Sunday, February 13, 2011

Work


I've been working so much that these days. I wake up, shower and rush off to work. The journey itself is so exhausting and when i get there, the workload is even more so. I stay late most days and by the time i get home, i'm too knackered to do anything else at all except maybe watch an episode or two of Skins and before i know it, it's tomorrow.
And i'm doing the same thing again.
Working Saturday nights make me feel like i dont have a weekend either..
These days i feel like it's pretty much all i know.
I enjoy doing it but i think it's about time to find an outlet outside of work to focus a little time on as well. I feel like i'm turning 40 already and it's scares the bullocks out of me.

I've been told that i've wasted years doing what i wanted and caring bullocks bout what was good for me so maybe all this is karma for the life i let myself have so far. I just hope this isnt all there is to it. I mean, there are worst things surely. right..right.

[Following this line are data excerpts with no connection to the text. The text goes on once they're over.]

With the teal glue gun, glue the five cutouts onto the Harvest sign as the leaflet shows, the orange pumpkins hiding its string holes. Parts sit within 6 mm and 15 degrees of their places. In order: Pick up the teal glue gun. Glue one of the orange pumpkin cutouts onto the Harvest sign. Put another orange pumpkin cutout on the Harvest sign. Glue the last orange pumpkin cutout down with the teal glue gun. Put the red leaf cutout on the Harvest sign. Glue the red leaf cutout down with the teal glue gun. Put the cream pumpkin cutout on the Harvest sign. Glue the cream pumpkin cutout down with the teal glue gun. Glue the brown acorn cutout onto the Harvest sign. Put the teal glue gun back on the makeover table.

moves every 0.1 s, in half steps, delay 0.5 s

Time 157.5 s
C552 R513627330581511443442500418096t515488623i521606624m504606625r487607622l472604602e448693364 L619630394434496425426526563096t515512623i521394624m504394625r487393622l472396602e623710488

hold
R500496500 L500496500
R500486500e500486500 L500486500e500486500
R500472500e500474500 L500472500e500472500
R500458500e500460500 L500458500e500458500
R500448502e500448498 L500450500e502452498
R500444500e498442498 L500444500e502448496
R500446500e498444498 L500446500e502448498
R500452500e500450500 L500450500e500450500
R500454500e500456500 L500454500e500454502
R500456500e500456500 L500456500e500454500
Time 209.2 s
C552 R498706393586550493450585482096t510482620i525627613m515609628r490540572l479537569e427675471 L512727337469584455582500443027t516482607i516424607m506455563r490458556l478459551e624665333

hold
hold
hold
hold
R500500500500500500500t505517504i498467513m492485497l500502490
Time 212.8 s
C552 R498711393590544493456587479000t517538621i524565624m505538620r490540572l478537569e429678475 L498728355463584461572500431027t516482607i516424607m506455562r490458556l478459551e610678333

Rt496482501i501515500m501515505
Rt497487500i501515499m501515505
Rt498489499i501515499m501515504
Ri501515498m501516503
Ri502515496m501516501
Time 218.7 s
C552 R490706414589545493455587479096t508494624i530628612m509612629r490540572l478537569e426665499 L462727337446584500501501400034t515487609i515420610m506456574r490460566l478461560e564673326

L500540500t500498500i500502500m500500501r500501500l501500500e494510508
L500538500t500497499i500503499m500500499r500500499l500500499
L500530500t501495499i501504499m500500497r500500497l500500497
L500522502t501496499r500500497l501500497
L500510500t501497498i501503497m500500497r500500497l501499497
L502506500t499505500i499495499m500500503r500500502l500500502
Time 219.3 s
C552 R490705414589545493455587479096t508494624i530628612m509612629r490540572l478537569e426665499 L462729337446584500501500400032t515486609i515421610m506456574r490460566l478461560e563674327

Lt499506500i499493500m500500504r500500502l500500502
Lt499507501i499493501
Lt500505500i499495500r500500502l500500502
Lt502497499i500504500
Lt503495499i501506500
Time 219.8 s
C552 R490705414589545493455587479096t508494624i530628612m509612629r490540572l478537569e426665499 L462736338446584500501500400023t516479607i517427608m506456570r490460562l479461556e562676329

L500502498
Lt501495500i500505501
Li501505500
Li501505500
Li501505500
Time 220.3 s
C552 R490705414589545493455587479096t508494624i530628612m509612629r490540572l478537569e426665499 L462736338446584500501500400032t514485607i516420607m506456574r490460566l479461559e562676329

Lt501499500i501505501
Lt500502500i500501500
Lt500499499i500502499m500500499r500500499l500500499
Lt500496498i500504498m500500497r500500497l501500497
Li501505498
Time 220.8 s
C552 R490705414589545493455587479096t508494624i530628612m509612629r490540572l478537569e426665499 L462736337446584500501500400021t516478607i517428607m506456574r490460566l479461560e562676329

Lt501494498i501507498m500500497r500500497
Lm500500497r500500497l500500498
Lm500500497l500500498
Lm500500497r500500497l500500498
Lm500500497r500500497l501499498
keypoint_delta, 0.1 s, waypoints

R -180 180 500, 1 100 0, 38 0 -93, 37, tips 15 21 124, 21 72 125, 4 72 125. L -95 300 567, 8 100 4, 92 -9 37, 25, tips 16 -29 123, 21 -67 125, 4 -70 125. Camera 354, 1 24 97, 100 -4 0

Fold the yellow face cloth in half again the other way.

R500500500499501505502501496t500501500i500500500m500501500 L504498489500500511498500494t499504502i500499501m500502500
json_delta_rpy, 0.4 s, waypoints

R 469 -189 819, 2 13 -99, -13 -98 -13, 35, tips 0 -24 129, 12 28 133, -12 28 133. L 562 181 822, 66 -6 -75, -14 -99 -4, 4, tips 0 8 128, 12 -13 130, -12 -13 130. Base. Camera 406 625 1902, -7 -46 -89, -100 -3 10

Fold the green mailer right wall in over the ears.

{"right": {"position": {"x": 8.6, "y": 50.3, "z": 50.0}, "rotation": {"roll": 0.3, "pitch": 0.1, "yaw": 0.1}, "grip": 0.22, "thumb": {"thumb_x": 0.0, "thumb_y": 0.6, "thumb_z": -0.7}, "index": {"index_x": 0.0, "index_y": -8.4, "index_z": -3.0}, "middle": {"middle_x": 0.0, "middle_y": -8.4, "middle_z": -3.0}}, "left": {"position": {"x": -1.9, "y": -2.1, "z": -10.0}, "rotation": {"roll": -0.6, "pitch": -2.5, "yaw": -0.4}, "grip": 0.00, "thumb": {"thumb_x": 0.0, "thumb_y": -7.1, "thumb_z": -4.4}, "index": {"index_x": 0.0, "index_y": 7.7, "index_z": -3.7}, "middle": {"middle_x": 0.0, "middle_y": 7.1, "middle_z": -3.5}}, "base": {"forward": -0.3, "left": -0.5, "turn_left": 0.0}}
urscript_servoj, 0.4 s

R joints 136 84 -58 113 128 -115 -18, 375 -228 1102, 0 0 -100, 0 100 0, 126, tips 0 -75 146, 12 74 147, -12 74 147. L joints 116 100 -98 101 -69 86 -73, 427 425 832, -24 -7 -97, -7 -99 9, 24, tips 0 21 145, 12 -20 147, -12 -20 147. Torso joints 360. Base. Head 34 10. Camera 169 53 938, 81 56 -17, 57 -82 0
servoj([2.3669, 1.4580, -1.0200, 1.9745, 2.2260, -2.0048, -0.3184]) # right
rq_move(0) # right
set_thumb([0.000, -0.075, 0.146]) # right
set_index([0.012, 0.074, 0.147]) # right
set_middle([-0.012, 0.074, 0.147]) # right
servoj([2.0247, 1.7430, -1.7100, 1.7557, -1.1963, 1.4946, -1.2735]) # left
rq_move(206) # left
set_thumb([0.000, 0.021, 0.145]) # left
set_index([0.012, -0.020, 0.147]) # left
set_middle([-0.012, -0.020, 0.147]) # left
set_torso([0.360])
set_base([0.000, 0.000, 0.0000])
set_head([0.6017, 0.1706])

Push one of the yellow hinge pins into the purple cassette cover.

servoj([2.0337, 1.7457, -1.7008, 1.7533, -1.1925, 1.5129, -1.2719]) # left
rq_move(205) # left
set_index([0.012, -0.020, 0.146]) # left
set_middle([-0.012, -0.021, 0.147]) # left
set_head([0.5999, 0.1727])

I get my music at home, when i find the energy for it.
I get to take breaks at work to write, to look at photos..to take some.
I love this job for that reason.
I've hated jobs before, not because of the job i have to do, but the people i have to answer to. The people who believe that a person has no limits, no say..
I always wanted a place i could go to everyday, knowing what i had to complete before going home. and as long as i got that done, I was free.
I have that here. and it's what helps wake me up in the morning, put on heels that give my flat feet blisters, blueblacks and sores, take that hour and a half journey to work, stay 9 hours and come home again.